SOURCE: NEWYORK TIMES SINGAPORE
HOW well is your business performing, and what adjustments can be made — right now — to improve its fortunes?
Chances are the answers are swirling around in the many computer systems that track your company’s finances, inventory, payroll and sales activity. The hard part is collecting and making sense of the bits of information.
Now some retailers, frustrated after years of using big, expensive software projects that promised to answer every question but were too complex to answer the simple ones, are taking a more measured approach, using so-called performance management software.
The Casual Male Retail Group, which sells clothing for big and tall men, adjusts its wholesale orders weekly to balance its assortment of styles, sizes, and colors. This minimizes the number of items it has to sell at a discount.
That is an especially difficult task for a retailer like Casual Male, based in Canton, Mass., which has many more sizes to manage than a typical retailer.

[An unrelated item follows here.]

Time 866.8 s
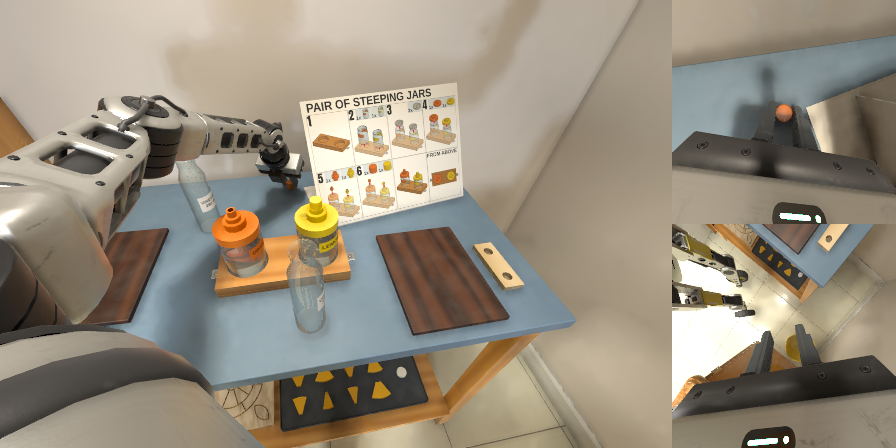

“We have 49 sizes of a pair of pants, starting at 40 up to 70, and all the inseams in between,” said Dennis R. Hernreich, the company’s chief financial officer. “No one does that.”
Mr. Hernreich said that the company started using performance management software in 2003. The software looks for relationships among bits of data stored in the company’s many old mainframe systems and generates reports any business manager can read.
This makes it much easier to spot trends that might otherwise remain hidden in the various systems that track things like sales volume, prices and orders, Mr. Hernreich said. It also enables the company to adjust its advertising programs, ordering patterns or employee schedules during the seasonal sales cycle rather than wait and hope that its projections were right.
For example, if Casual Male’s merchandisers notice that gray cable-knit sweaters are selling well in one region but slowly in another, they can shift most of the next shipment of the sweaters to the better-selling stores. Previously, both regions would receive the same “prepack” orders throughout the season, possibly leading to shortages and gluts of items.
Mr. Hernreich said that making such adjustments in the Web and catalog business had increased the company’s gross margins about 5 percent, or $1.5 million. He said he expected that number to climb as those same abilities are applied to the company’s roughly 500 stores over the next few months.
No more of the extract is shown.